Eat Local Challenge—great ways to think about and incorporate eating locally, and really excellent stories of others doing the same thing
One Local Summer—summer being pretty much the easiest time of year to go local, really great recipes and stories in the links
Dirt to Dish–is really local, and here in North Portland. Her stories of eating fresh, local and healthy are fun and include issues of transportation, families, and gardening.
Kitchen Parade—an amazing resource for healthy seasonal recipes. Her directions for super slow roasting tomatoes are handy, among others.
We're going back to Hood River this weekend for a big autumn festival. I think we all know we'll return with a car trunk full of freshness.
You had me thinking this could be a great thing to do, until I got to the Botulism part. Um, think I'll just stick with buying from the local farm markets as long as possible.
Yay for the Hood River Harvest Festival! We're headed up there, too, to nab some pumpkins, hit the BBQ stand at the Apple Valley Country Store, and soak up the end of fall.

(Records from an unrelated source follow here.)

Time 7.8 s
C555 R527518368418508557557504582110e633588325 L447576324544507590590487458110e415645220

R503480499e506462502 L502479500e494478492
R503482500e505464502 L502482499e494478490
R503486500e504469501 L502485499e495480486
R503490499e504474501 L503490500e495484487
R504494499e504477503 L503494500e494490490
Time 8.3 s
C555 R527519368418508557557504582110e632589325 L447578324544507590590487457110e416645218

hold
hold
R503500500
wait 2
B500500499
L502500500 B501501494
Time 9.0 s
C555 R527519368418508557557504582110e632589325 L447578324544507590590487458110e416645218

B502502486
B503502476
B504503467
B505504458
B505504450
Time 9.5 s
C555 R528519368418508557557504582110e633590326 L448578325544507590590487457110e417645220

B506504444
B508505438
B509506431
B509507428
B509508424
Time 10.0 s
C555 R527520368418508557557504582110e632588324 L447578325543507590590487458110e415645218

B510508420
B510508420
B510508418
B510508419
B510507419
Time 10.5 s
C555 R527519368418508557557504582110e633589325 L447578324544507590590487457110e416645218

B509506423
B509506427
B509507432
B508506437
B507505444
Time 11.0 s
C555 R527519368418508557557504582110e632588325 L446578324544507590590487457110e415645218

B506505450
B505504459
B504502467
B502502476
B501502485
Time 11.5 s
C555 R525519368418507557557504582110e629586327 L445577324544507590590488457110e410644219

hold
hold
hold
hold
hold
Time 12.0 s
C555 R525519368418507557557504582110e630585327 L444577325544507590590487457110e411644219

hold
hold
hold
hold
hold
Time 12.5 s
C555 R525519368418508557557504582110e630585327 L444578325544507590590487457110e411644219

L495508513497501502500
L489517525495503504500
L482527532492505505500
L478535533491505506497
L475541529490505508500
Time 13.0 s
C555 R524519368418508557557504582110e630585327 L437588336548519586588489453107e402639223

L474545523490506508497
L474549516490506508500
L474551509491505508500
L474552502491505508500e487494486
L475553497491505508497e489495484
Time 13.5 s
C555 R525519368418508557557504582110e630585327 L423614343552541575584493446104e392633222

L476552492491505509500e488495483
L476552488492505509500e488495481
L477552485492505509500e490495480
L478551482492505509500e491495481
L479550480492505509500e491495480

Uh i'll just patronize my local Farmers Market too. I am way too lazy and would probably kill us all.
AdRi is a lucky lucky woman to have you!
I'm much too lazy for that one, but I'm happy for people like you and your canning instructors who have the patience and work ethic.
Yay for you! Not sure if I'll get to it this year but I'm hoping to take the class with Preserve in the summer next year.
Your kitchen is gorgeous! Love the countertops. Had I known food photography was in my future I would have put in lighter countertops.
And your photos are lovely. Worthy of framing.
Great blog post.
I love the concept of local eating.
When you find some recipes for sagebrush and joshua trees, let me know.
Question: I made tomato sauces from my garden tomatoes and froze the sauce instead of canning. I didn't want to die as you mentioned before. Is freezing sauce OK?
I loves me some canning! As you know, this is one of our favorite summertime activities.
We can enough jam, salsa, green beans and pickles to send as holiday gifts so our families and friends can have a bit of summer in the middle of winter.
You spicy cinnamon apples sound luscious. I'll have to give that a try.
Bravo! Those jars of food look smashing and delish. I am so impressed, lelo.
I grew up watching my mom and grandma can applesauce, jellies, jams, pie cherries, pickles (oodles and oodles of all kinds of pickles*) and just about everything else under the sun. Years ago I made strawberry jam, even poured wax on top before adding the lid (don't ask me why, those were my instructions).
These days I freeze, homemade soups primarily. I just love cooking up batches African Chicken Peanut, Cream of Tomato, Chicken Tortilla, French Onion and Vegetable soups to thaw and eat on rainy, winter days. Throw in a hunk of fresh bread - yummmmmm! We have a large freezer in the garage so I have the space and it eliminates the fear of sickness due to improper canning. Freezing is so much more idiot proof than canning for me.
*That's fun to say - oodles and oodles of all kinds of pickles. Add a little sing-song tune to it and it's even more fun.